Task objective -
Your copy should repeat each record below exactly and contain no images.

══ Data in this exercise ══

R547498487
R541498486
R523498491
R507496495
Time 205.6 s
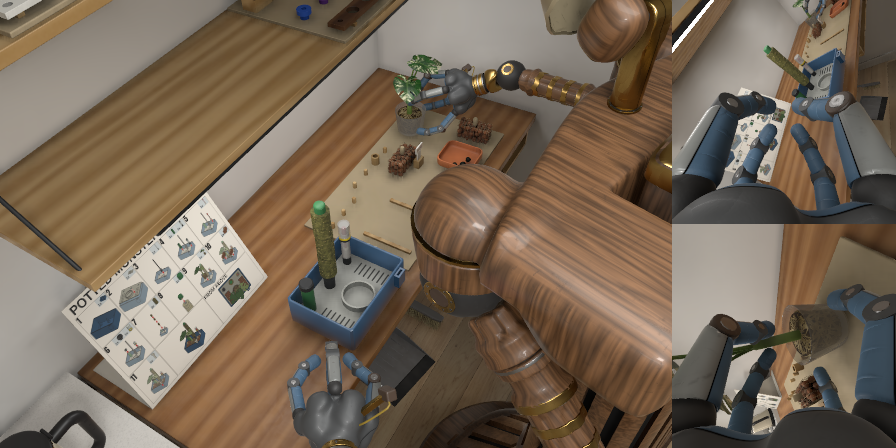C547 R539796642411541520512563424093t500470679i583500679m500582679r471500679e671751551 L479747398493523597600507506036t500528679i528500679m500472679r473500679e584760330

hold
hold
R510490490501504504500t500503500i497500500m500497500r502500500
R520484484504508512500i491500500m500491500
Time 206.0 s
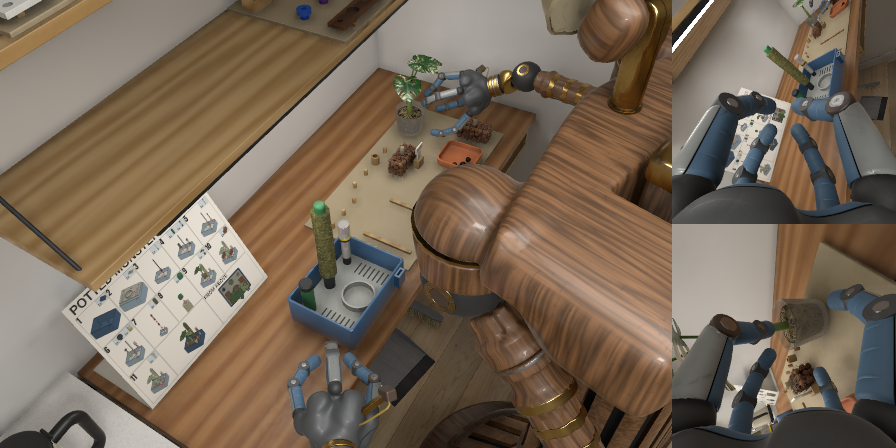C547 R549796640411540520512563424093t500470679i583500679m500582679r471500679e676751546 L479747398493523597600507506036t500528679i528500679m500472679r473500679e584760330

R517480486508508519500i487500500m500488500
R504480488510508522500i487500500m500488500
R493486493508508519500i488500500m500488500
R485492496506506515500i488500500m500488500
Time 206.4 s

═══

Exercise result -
R547498487
R541498486
R523498491
R507496495
Time 205.6 s
C547 R539796642411541520512563424093t500470679i583500679m500582679r471500679e671751551 L479747398493523597600507506036t500528679i528500679m500472679r473500679e584760330

hold
hold
R510490490501504504500t500503500i497500500m500497500r502500500
R520484484504508512500i491500500m500491500
Time 206.0 s
C547 R549796640411540520512563424093t500470679i583500679m500582679r471500679e676751546 L479747398493523597600507506036t500528679i528500679m500472679r473500679e584760330

R517480486508508519500i487500500m500488500
R504480488510508522500i487500500m500488500
R493486493508508519500i488500500m500488500
R485492496506506515500i488500500m500488500
Time 206.4 s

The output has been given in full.